将“summarise”（dplyr）与需要公式的函数一起使用答案

【问题标题】：Using "summarise" (dplyr) with a function requiring a formula将“summarise”（dplyr）与需要公式的函数一起使用
【发布时间】：2020-12-07 18:50:54
【问题描述】：

我正在尝试生成由基于 mblm 包的自定义函数生成的回归斜率表（此处示例中的函数是简化版本）。该函数需要一个公式作为参数，我想使用 dplyr summarise 将其应用于来自具有许多变量的大型数据帧的分组样本。输出应该是我可以传递给热图函数的样本组和响应变量的回归斜率。

library (dplyr)

# Example data

test_data <- 
    rbind (
        data.frame(ID=paste0("someName", c(1:9)), Sample_Type="type1", 
           A=seq(1,17, length.out=9),
           I=0.1^seq(1,1.8,length.out=9), 
           J=1-0.1^seq(1,1.8,length.out=9)),
        data.frame(ID=paste0("someName", c(10:15)), Sample_Type="type2", 
           A=seq(1,7, length.out=6), 
           I=0.1^(1-seq(1,1.5,length.out=6)),
           J=1-0.1^(1-seq(1,1.5,length.out=6))))

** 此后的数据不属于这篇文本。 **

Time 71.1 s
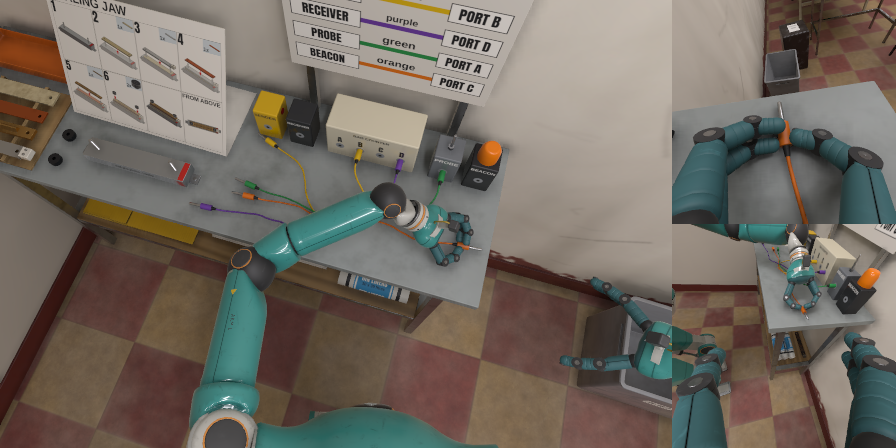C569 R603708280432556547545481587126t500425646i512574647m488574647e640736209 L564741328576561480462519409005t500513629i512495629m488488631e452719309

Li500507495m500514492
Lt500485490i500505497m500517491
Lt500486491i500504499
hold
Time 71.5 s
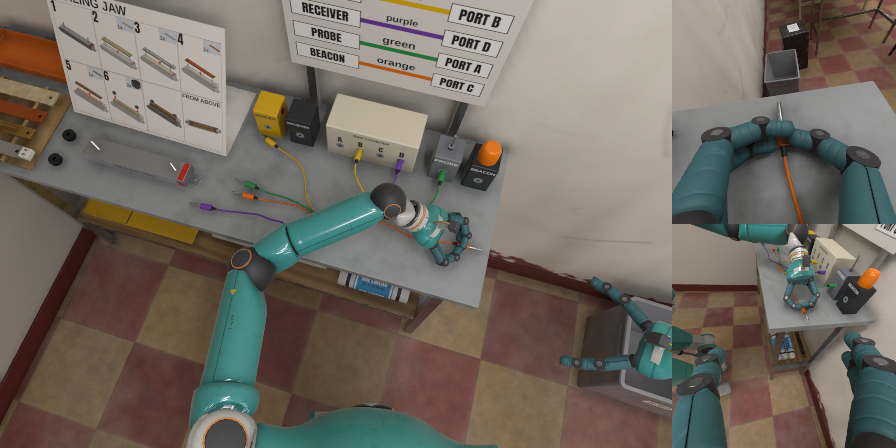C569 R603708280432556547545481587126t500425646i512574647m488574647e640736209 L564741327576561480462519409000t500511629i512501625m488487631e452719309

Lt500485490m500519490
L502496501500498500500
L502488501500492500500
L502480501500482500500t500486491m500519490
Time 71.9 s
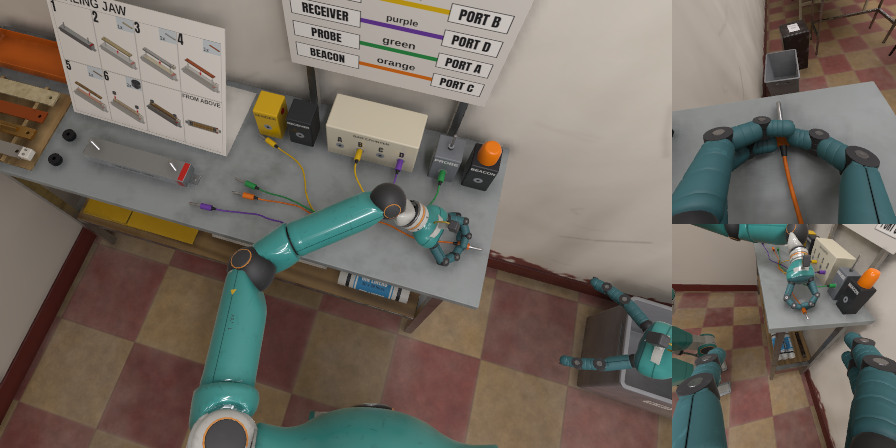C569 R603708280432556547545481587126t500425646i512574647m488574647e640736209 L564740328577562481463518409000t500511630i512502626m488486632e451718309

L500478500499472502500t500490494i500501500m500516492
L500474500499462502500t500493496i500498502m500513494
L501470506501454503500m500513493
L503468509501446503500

# Define an independent and the responding variables - I would like to be able to easily test different independent variables
 
idpVar <- "A"
respVar <- test_data %>% .[!names(.) %in% c("ID", "Sample_Type", idpVar)] %>% names()

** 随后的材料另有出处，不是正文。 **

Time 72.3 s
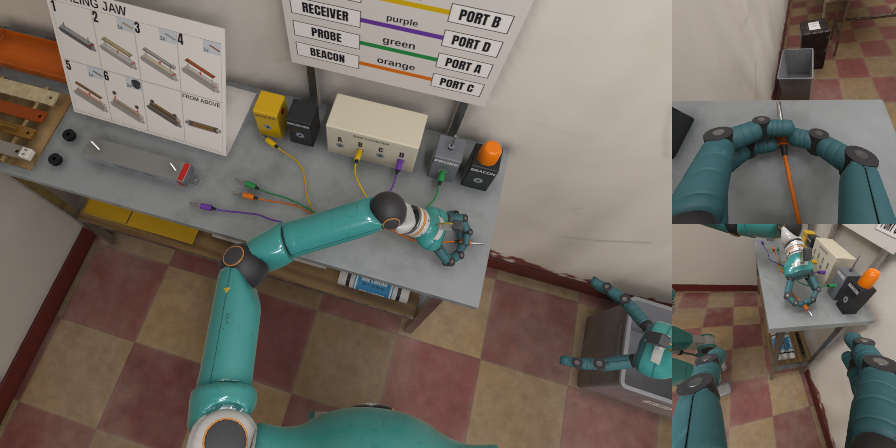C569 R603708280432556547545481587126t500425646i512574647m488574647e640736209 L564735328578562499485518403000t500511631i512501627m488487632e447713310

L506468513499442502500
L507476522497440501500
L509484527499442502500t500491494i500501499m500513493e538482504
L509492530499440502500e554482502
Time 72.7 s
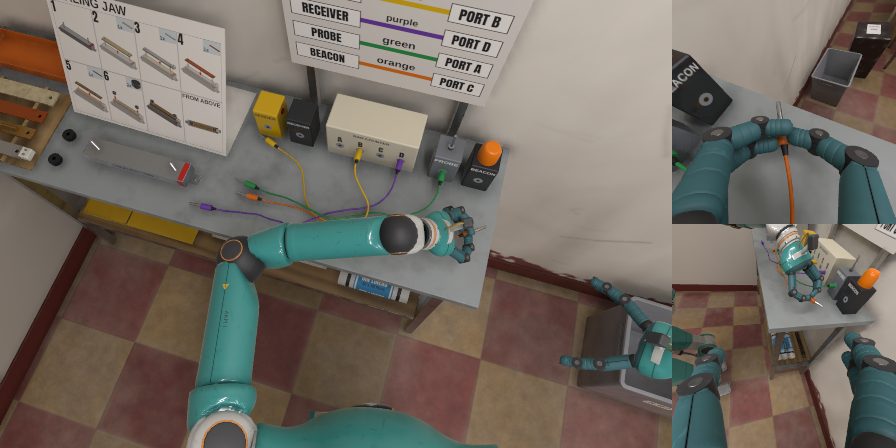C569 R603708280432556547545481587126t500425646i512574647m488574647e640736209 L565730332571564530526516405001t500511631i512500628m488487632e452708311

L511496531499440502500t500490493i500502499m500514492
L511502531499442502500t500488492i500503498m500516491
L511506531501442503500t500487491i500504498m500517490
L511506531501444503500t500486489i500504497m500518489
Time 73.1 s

# Custom function generating numeric value of median slopes (simplified from mblm)

medianSlope <-
function (formula, dataframe) 
{
    if (missing(dataframe)) 
        dataframe <- environment(formula)
    term <- as.character(attr(terms(formula), "variables")[-1])
    x = dataframe[[term[2]]]
    y = dataframe[[term[1]]]
    if (length(term) > 2) {
        stop("Only linear models are accepted")
    }
    xx = sort(x)
    yy = y[order(x)]
    n = length(xx)
    slopes = c()
    smedians = c()
        for (i in 1:n) {
            slopes = c()
            for (j in 1:n) {
                if (xx[j] != xx[i]) {
                  slopes = c(slopes, (yy[j] - yy[i])/(xx[j] - 
                    xx[i]))
                 }
            }
            smedians = c(smedians, median(slopes))
        }
        slope = median(smedians)
    
    slope
}

# Custom function works with test dataframe and a single named dependent variable but "group_by" seems to be ignored:

test_data %>% group_by (Sample_Type) %>% medianSlope( formula(paste("J", "~", idpVar))  ,.)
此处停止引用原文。